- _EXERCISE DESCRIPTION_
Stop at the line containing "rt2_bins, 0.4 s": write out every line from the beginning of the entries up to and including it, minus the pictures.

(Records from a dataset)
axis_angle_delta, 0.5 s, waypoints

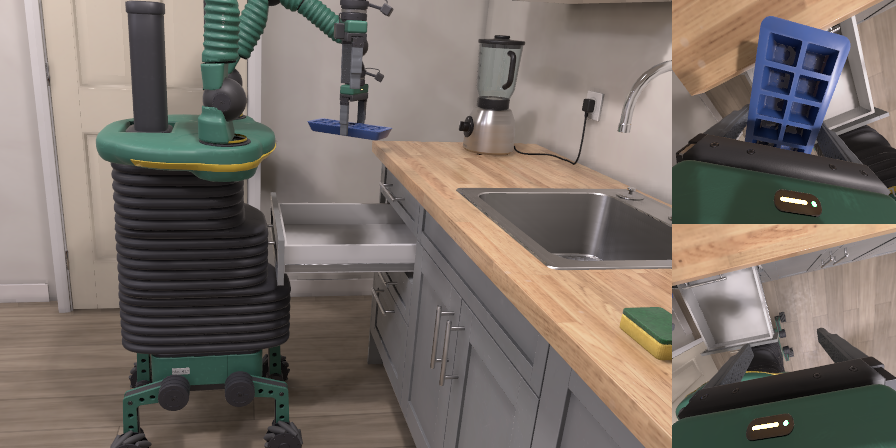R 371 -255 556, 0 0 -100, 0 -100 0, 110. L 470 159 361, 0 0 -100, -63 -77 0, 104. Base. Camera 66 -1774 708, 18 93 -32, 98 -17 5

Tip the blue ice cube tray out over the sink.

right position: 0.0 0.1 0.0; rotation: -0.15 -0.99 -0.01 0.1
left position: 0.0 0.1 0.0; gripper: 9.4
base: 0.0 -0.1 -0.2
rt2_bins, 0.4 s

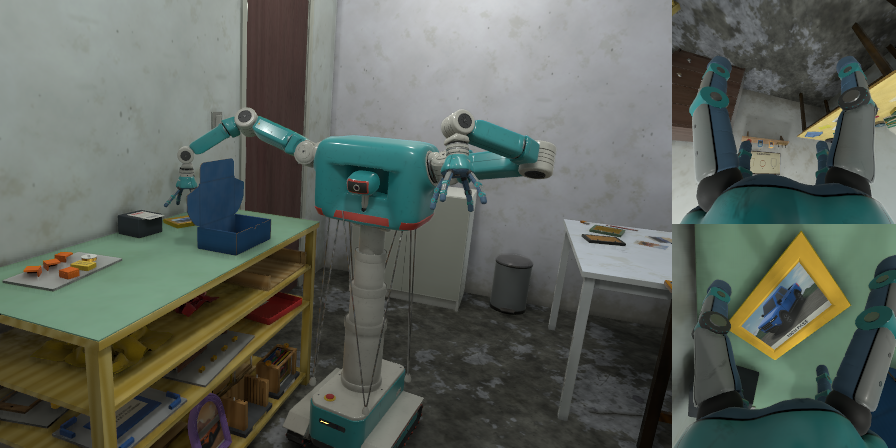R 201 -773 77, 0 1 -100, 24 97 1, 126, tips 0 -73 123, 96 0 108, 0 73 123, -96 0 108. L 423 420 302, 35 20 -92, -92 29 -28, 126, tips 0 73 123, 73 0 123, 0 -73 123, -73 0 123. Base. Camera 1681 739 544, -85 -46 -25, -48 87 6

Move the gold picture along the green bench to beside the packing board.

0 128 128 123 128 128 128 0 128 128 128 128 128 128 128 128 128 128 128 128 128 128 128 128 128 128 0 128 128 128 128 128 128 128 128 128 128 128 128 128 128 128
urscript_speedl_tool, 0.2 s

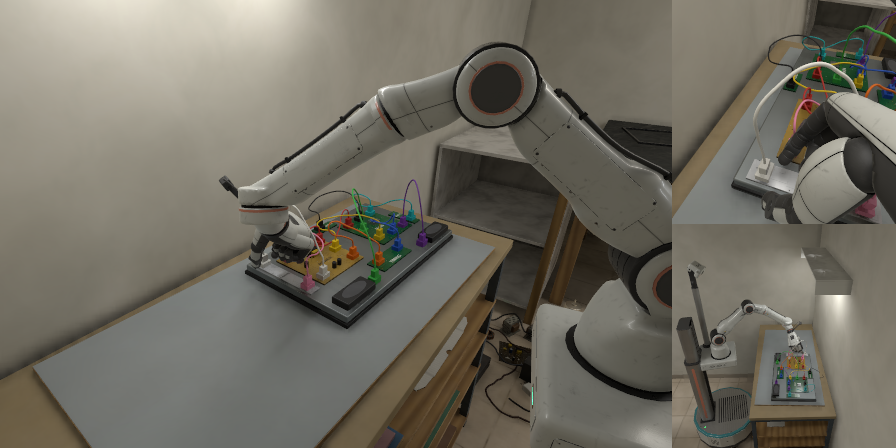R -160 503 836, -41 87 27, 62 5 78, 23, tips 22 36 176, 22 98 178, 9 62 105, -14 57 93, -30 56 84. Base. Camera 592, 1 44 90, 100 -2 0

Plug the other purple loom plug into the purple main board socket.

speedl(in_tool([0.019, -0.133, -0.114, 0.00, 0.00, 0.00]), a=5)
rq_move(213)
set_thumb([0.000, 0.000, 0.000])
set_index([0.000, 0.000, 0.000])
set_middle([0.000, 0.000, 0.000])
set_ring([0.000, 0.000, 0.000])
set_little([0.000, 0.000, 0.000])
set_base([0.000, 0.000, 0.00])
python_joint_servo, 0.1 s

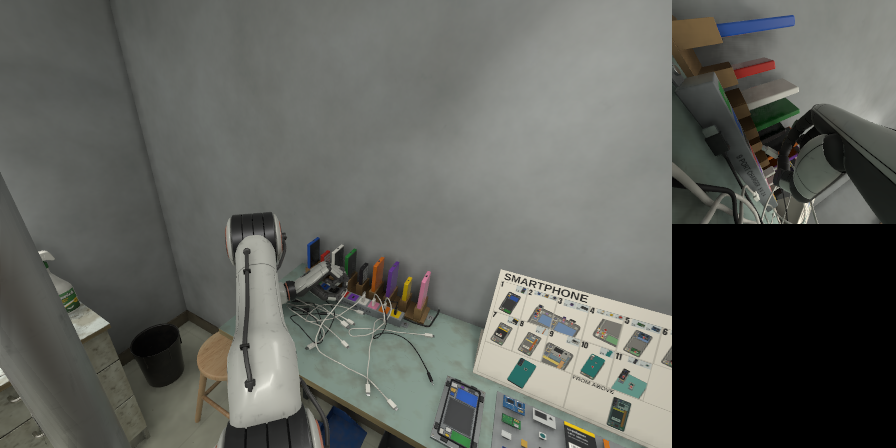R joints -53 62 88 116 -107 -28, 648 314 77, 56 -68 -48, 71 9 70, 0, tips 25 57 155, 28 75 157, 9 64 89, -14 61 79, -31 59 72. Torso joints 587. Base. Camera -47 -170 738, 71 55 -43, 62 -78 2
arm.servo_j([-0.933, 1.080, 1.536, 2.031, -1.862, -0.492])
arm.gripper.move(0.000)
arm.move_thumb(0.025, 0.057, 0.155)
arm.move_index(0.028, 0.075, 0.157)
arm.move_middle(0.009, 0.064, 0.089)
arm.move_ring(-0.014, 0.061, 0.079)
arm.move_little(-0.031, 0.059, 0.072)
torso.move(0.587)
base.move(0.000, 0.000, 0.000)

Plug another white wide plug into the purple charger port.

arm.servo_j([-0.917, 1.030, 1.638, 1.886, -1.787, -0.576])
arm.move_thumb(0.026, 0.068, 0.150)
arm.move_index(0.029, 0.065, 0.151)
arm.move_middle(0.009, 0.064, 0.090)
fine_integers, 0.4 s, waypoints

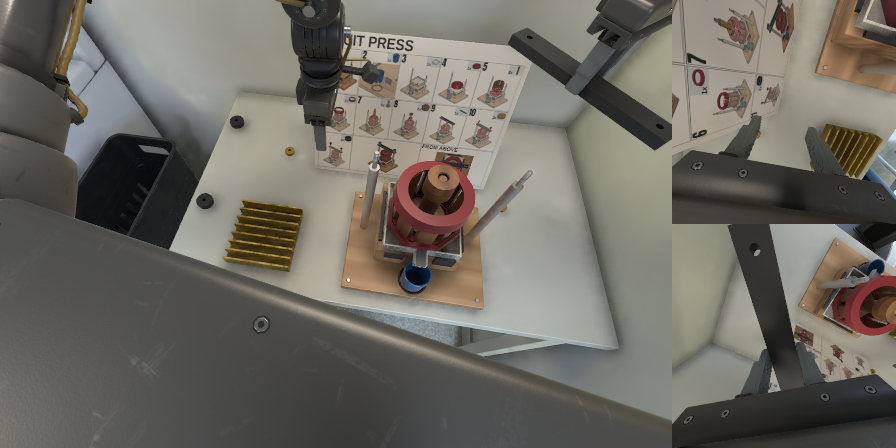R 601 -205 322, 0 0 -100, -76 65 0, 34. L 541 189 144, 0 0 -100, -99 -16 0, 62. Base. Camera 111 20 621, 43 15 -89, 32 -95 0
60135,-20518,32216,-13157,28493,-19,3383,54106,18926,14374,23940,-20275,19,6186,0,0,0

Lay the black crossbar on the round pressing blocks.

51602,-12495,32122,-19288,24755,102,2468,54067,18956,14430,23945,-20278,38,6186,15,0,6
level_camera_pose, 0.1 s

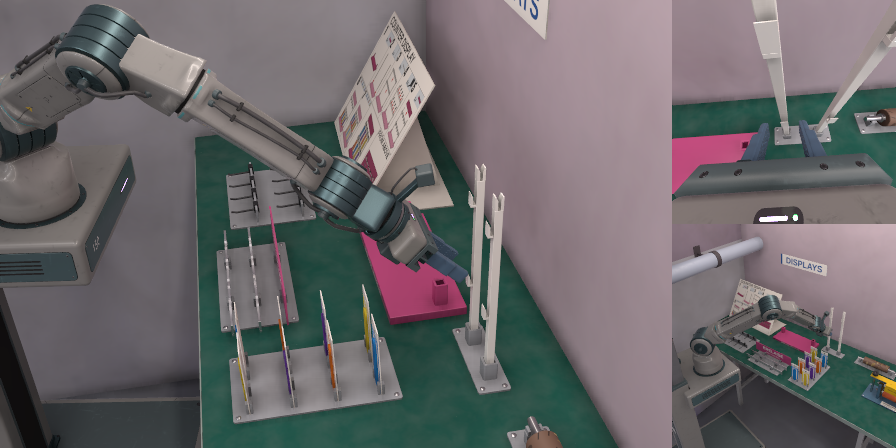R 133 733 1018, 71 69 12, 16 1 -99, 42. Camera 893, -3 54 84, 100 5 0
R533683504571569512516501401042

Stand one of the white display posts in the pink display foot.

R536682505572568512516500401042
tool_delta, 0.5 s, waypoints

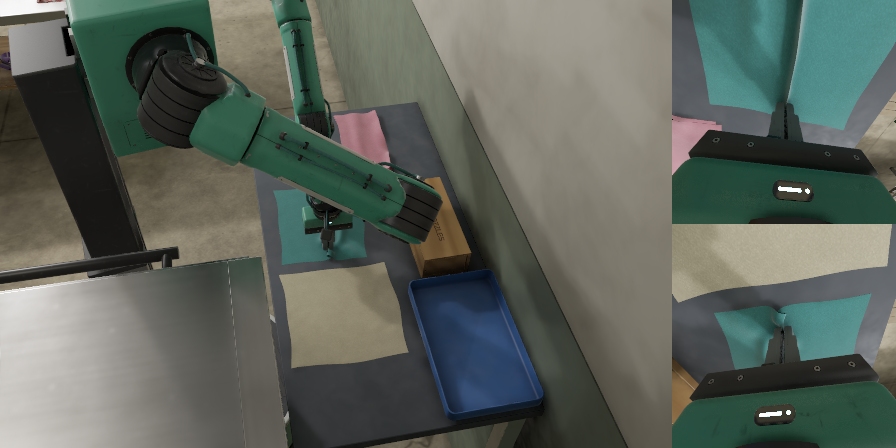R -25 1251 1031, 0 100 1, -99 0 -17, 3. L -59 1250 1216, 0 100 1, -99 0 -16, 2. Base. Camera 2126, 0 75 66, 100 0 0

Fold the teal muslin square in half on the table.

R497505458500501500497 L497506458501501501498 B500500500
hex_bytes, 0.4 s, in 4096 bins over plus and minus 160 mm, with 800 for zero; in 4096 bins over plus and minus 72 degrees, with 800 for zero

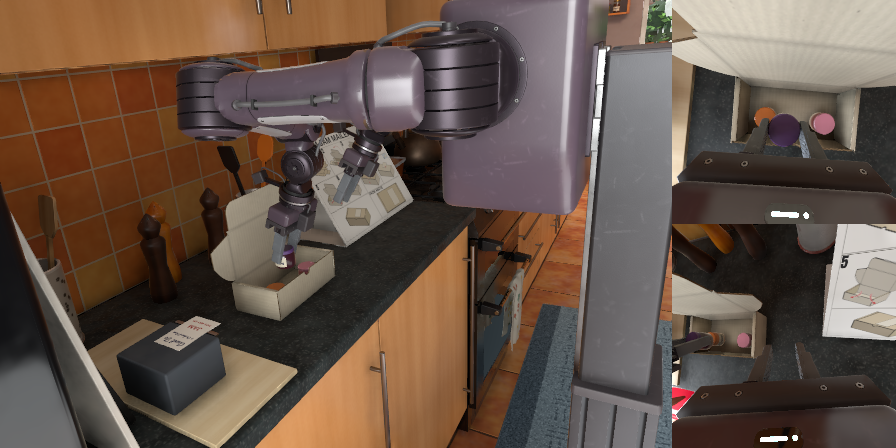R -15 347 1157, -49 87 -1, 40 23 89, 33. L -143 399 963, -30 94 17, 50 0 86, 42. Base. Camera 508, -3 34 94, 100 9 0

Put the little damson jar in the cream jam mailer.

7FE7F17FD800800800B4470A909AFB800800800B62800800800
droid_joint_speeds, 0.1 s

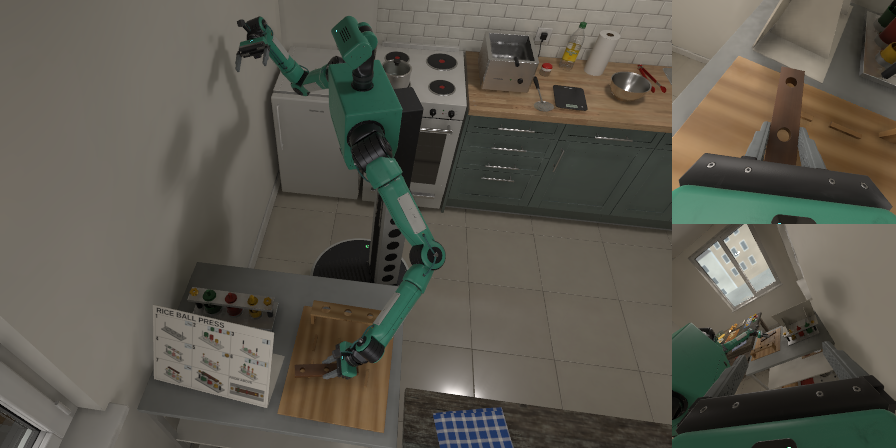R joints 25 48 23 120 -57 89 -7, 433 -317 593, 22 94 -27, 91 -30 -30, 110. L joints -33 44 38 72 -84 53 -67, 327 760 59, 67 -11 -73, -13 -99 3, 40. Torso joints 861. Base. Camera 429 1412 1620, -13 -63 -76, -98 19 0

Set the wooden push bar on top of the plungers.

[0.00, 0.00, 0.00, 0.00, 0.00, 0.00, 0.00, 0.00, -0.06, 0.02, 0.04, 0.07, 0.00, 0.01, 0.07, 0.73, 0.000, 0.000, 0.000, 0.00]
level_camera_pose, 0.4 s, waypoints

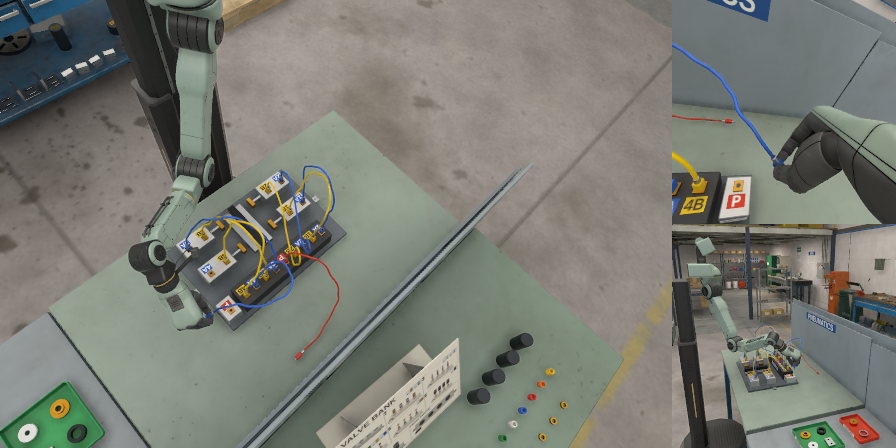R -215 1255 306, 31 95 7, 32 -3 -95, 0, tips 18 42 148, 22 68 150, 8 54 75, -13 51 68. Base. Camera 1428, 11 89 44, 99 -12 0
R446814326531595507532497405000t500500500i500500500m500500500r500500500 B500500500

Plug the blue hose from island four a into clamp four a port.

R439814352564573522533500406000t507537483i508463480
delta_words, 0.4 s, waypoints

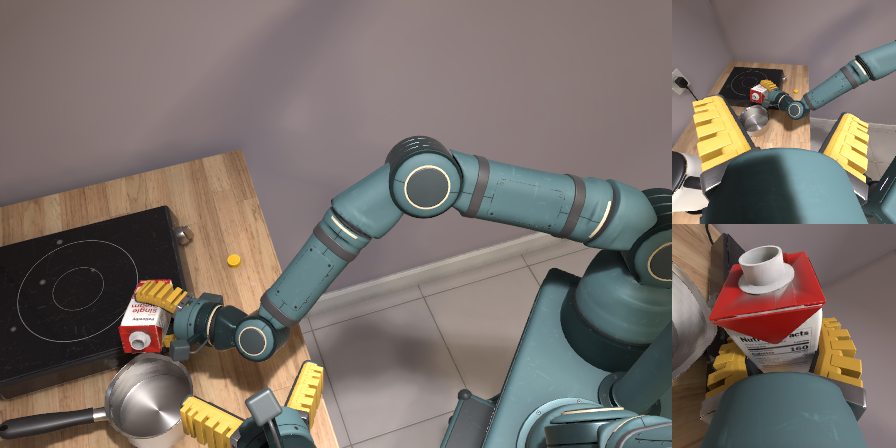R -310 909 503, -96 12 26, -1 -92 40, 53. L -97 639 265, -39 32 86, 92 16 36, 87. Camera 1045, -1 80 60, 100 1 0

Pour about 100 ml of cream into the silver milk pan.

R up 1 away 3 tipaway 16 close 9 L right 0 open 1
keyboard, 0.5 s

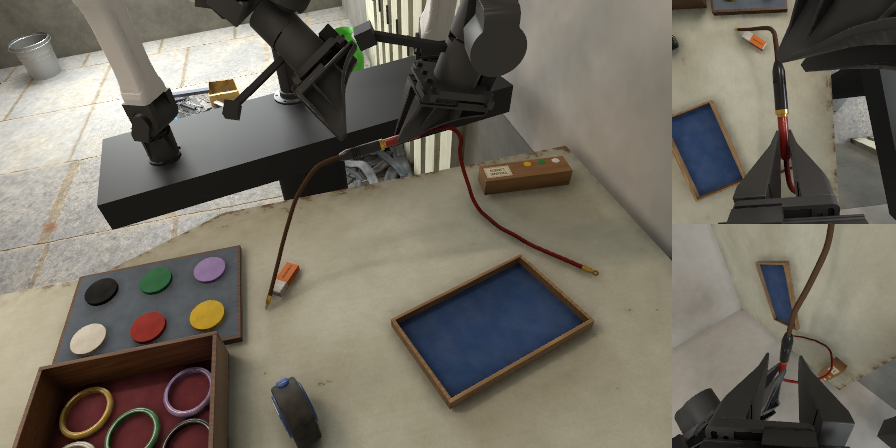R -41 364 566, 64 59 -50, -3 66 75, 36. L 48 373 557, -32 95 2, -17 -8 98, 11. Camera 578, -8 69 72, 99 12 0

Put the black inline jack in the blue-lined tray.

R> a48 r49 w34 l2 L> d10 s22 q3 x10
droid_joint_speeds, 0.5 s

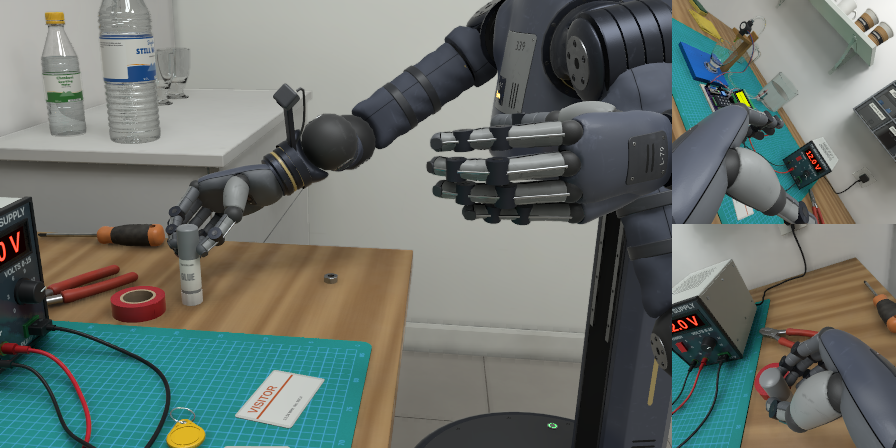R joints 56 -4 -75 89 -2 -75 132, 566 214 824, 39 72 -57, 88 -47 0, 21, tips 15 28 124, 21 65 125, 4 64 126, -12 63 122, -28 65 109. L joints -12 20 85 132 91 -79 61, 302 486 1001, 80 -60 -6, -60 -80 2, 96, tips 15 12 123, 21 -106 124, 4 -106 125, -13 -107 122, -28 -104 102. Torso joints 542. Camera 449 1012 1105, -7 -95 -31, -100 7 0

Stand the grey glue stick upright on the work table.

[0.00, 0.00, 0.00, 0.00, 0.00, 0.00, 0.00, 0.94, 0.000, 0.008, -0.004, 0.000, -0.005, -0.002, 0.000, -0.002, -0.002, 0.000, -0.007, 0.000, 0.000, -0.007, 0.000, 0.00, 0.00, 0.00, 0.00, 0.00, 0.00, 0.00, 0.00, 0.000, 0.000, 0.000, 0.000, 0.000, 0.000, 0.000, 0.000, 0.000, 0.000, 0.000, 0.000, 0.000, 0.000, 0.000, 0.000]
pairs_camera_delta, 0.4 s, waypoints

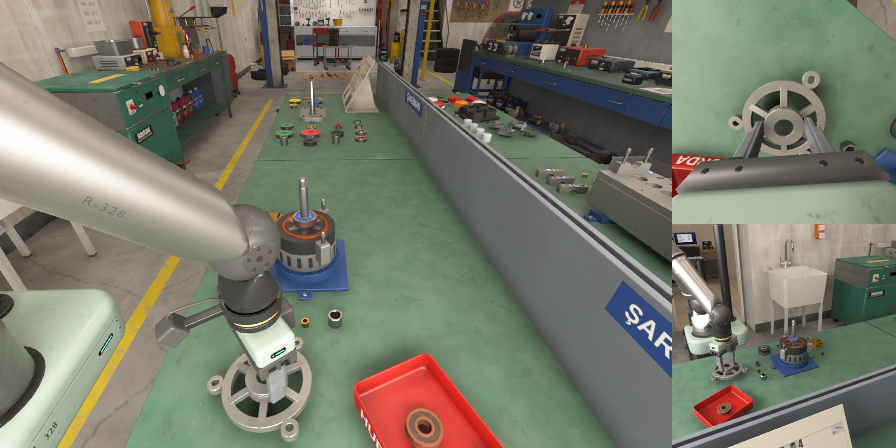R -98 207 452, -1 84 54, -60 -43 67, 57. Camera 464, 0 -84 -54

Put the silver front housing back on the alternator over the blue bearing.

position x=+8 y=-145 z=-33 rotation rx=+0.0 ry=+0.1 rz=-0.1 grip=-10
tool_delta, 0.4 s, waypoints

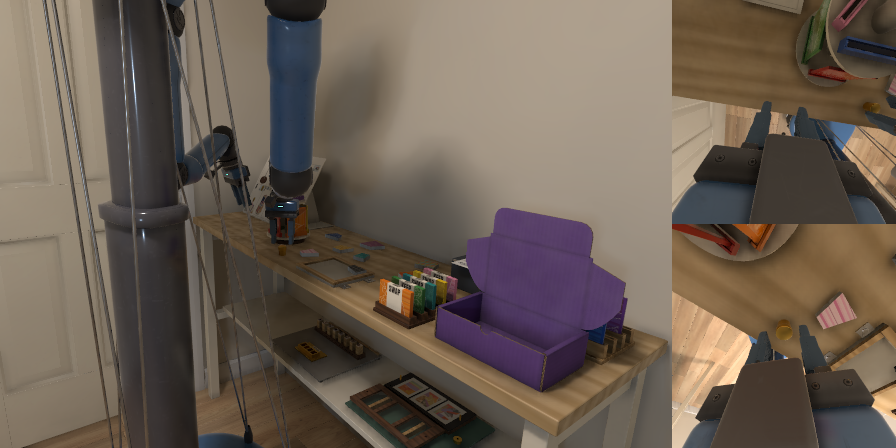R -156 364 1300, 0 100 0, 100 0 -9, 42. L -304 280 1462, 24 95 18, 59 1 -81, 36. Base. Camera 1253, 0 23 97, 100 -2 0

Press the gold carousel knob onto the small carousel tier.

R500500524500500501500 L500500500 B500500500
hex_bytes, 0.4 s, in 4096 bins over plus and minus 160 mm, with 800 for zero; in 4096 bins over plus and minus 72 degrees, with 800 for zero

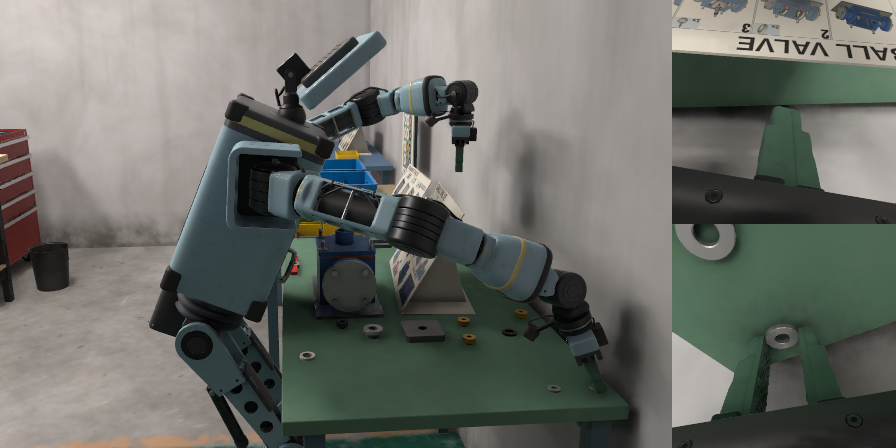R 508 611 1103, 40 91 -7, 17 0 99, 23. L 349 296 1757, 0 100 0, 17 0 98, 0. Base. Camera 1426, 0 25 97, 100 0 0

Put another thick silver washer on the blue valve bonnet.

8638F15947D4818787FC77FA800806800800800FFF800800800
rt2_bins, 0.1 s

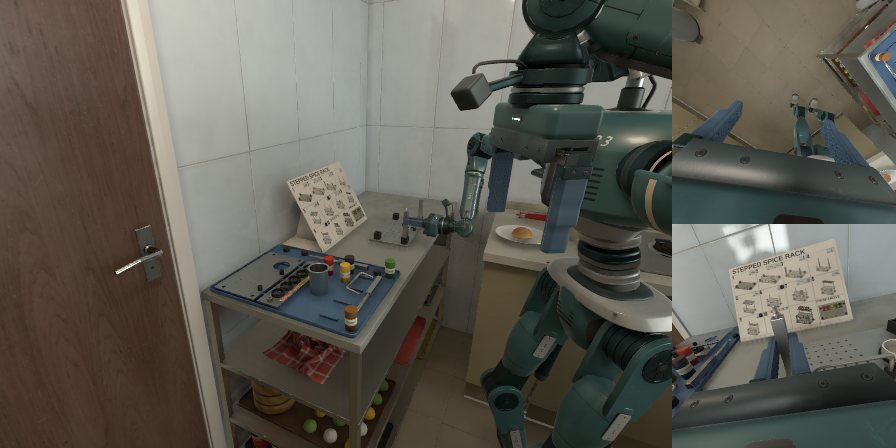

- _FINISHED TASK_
axis_angle_delta, 0.5 s, waypoints

R 371 -255 556, 0 0 -100, 0 -100 0, 110. L 470 159 361, 0 0 -100, -63 -77 0, 104. Base. Camera 66 -1774 708, 18 93 -32, 98 -17 5

Tip the blue ice cube tray out over the sink.

right position: 0.0 0.1 0.0; rotation: -0.15 -0.99 -0.01 0.1
left position: 0.0 0.1 0.0; gripper: 9.4
base: 0.0 -0.1 -0.2
rt2_bins, 0.4 s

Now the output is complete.